One year later in January 1970, 200 technology managers assembled for a workshop at Glen Cove, Long Island, to learn what it takes to be an innovator. They wove parables about how their lives were changed by 'the accelerating rush of innovation' and attendees were encouraged to 'seize the chance' that was offered to them. This weekend workshop, for which participants paid the modern equivalent of $3,000 each, captured a club-like exclusivity, expert insight and collective self-help.

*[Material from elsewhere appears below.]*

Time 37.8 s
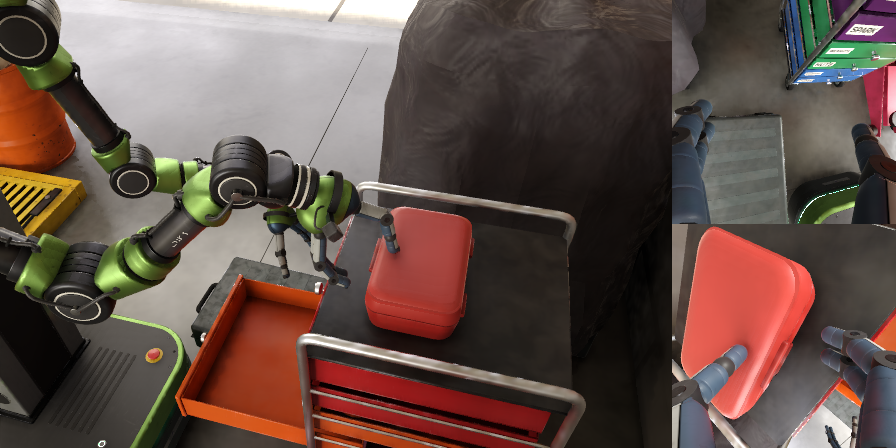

In hindsight, Technology Communications Company, Innovation magazine and the exclusive Innovation Group created the fillip and buzz around innovation. As an aside, after the Long Island workshop, two tragedies occurred - Robert Colborn died of cancer and Jack Morton was set ablaze in a gruesome murder. What an end to enthusiastic purveyors of innovation!
This brief history demonstrates the value of creating buzz: writing about and celebrating innovation in a journalistic way. Whatever cynics might say, buzz has a value. It changes language and culture, and that is hugely important in social transformations.